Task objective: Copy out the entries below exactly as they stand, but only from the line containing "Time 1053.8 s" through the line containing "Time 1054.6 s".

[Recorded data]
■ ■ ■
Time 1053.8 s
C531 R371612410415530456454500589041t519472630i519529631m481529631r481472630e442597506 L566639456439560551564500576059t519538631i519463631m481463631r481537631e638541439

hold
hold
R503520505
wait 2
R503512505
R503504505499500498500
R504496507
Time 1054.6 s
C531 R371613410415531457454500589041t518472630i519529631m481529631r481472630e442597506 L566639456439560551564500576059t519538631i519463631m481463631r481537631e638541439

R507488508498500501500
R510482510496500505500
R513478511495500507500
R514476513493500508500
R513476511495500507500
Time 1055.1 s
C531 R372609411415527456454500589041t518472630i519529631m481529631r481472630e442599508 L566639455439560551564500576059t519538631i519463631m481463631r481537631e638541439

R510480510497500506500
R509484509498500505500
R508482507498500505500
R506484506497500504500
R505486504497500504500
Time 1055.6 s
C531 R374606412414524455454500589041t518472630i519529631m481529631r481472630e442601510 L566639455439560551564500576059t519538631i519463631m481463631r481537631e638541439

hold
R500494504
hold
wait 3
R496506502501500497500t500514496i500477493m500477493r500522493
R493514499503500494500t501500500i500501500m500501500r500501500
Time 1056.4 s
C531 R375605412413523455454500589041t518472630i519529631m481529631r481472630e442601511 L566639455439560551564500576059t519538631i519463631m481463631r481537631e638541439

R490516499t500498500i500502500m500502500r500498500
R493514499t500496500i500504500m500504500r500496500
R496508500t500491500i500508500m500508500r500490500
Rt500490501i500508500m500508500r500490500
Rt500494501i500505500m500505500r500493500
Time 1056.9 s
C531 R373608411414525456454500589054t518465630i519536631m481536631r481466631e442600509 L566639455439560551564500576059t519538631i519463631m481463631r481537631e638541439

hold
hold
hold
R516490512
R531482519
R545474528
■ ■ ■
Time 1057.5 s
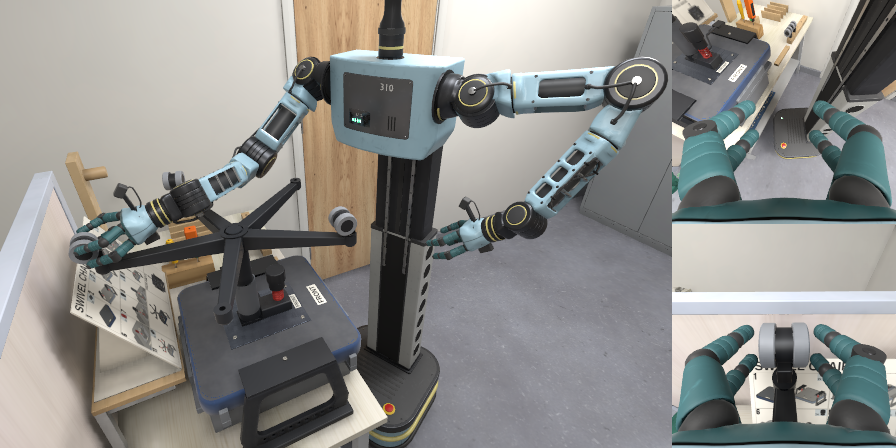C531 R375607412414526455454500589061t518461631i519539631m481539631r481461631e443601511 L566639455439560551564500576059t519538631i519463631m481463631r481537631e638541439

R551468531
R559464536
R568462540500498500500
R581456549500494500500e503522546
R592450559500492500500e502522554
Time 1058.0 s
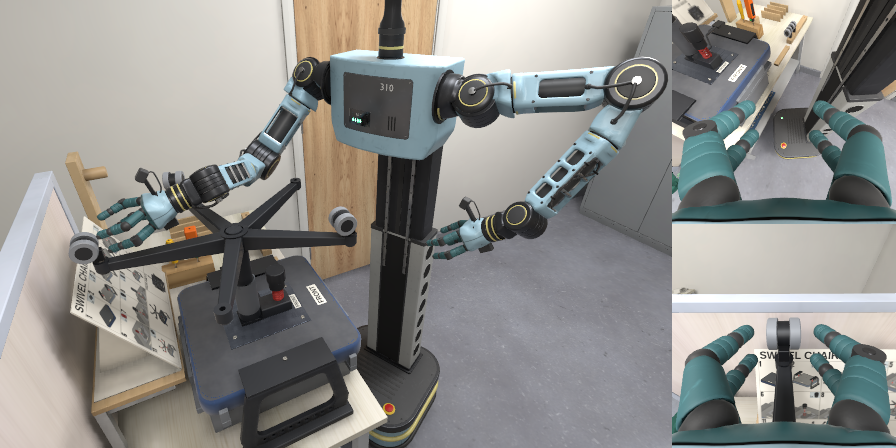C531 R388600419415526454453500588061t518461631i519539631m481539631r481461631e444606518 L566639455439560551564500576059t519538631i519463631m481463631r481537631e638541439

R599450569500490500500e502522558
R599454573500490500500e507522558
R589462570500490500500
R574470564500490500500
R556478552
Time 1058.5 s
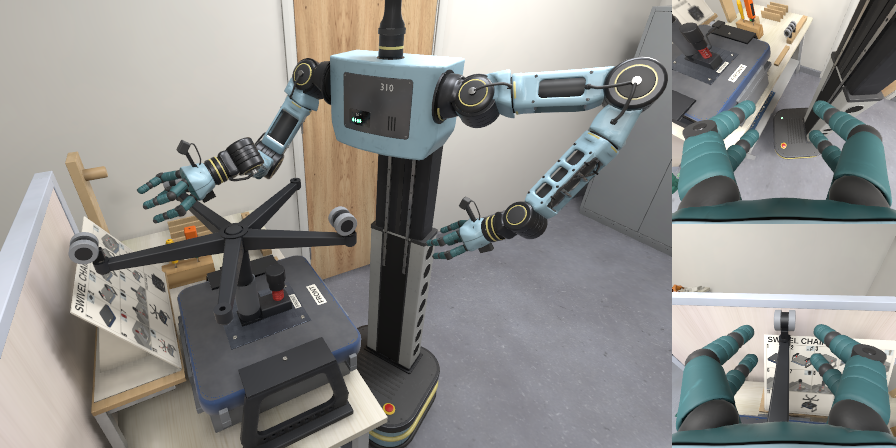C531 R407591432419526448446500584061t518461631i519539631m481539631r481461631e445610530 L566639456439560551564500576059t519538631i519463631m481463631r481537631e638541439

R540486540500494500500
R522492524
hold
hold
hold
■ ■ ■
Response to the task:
Time 1053.8 s
C531 R371612410415530456454500589041t519472630i519529631m481529631r481472630e442597506 L566639456439560551564500576059t519538631i519463631m481463631r481537631e638541439

hold
hold
R503520505
wait 2
R503512505
R503504505499500498500
R504496507
Time 1054.6 s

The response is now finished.